- Date: January 10, 2001 ≈11:28 – 11:37 a.m. (PST)
- Attack type: Mass shooting, mass murder, spree shooting
- Weapons: 9mm Ruger Semi-automatic pistol
- Deaths: 3
- Injured: 3 (2 by gunfire)
- Perpetrator: Scott Harlan Thorpe

= 2001 Nevada County shootings =

Shooting spree in Nevada County, California

On January 10, 2001, a shooting spree took place in Nevada County, California, when 40-year-old Scott Harlan Thorpe opened fire with a 9mm Ruger semi-automatic pistol killing three people and wounding three others in two separate shootings in the Nevada County area. The victims were 19-year-old Laura Wilcox, 68-year-old Pearlie Mae Feldman, and 24-year-old Mike Markle. The shooting spree led to the implementation of Laura's Law, a California state law that allows for court-ordered assisted outpatient treatment. The law was named after Laura Wilcox, one of the victims of the shooting spree. Michael Moore's 2002 documentary film Bowling for Columbine was dedicated to Wilcox's memory.

==Shootings==
Just before 11:30 a.m. on January 10, 2001, 40-year-old Scott Harlan Thorpe (born April 1, 1960) of Sacramento walked into the Nevada County Department of Behavioral Health in Nevada City, California. Thorpe walked up to the first-floor reception counter armed with a 9mm Ruger semi-automatic pistol. Thorpe was a client of the outpatient mental health clinic and suffered from paranoia and agoraphobia. At the time, he was seeking treatment at the clinic for help with his illnesses and was undergoing monthly mental health counseling for his agoraphobia. Unhappy with the care he had been receiving, an enraged Thorpe fired through a glass panel with his gun and fatally shot the temporary receptionist, 19-year-old Laura Wilcox, a college student who was helping out at the Department of Behavioral Health during her winter break. He then shot at several other people around him, one of whom was 68-year-old Pearlie Mae Feldman, a mental health caregiver. She was fatally wounded by Thorpe. Another person was shot three times and injured in the head, lungs, esophagus, and right shoulder during the shooting, while a fourth person jumped from a window to escape the gunfire and suffered a broken pelvis and other injuries.
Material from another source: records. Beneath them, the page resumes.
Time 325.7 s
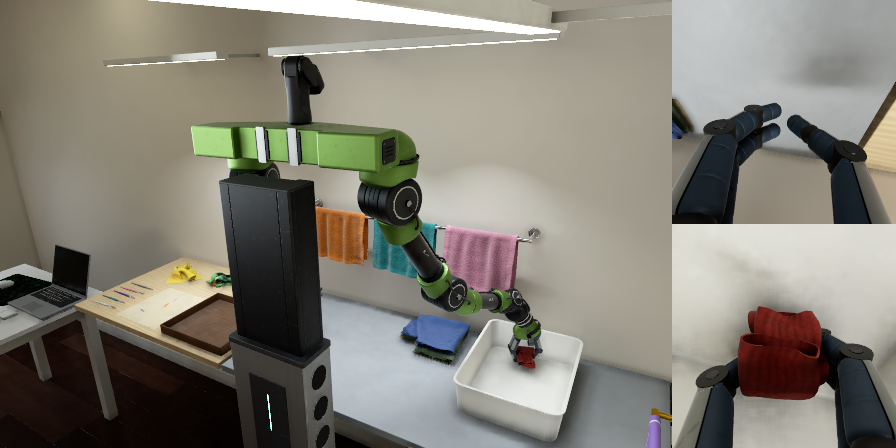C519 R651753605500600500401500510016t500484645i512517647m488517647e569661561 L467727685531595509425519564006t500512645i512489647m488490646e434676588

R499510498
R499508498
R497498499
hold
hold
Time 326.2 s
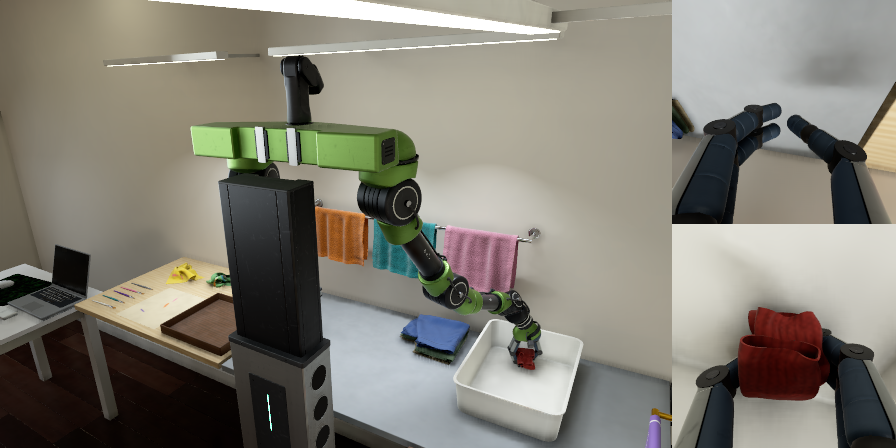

Thorpe then fled the scene in a blue van and drove for three miles towards Lyon's Restaurant in nearby Grass Valley. Less than ten minutes later, Thorpe arrived at the restaurant and headed inside. He then fatally shot the manager, 24-year-old Mike Markle, who had begun work at the restaurant just days before. At the time of his death, Markle had a five-year-old daughter and a son who was nearly three years old. Thorpe also shot the restaurant's cook seven times, injuring him in the stomach and arms. He then fled the scene.

==Aftermath==
After the shootings, Thorpe returned to his home in Smartsville where he lived alone at the time of the shooting. Thorpe made a phone call to his brother, who was a Sacramento County sheriff's deputy, and confessed over the phone to him about what he had done. Thorpe's brother notified Nevada County authorities and helped them in apprehending his brother. Authorities arrested Thorpe at his home around 9 p.m. later that day, where he surrendered peacefully after a three-hour standoff. Thorpe carried out the shooting as he was unhappy with the care he was receiving at the clinic. He also said he carried out the shooting at the restaurant because he was convinced they had been poisoning him. Thorpe was found incompetent to stand trial and was declared not guilty by reason of insanity. He was initially sent to Atascadero State Hospital but was later transferred to California's Napa State Hospital for the mentally ill where he currently resides.

==Laura's Law==

As a result of the shooting, Laura's Law was implemented. It is a California state law that allows for court-ordered assisted outpatient treatment. To qualify for the program, the person must have a serious mental illness plus a recent history of psychiatric hospitalizations, jailings or acts, threats or attempts of serious violent behavior towards themself or others.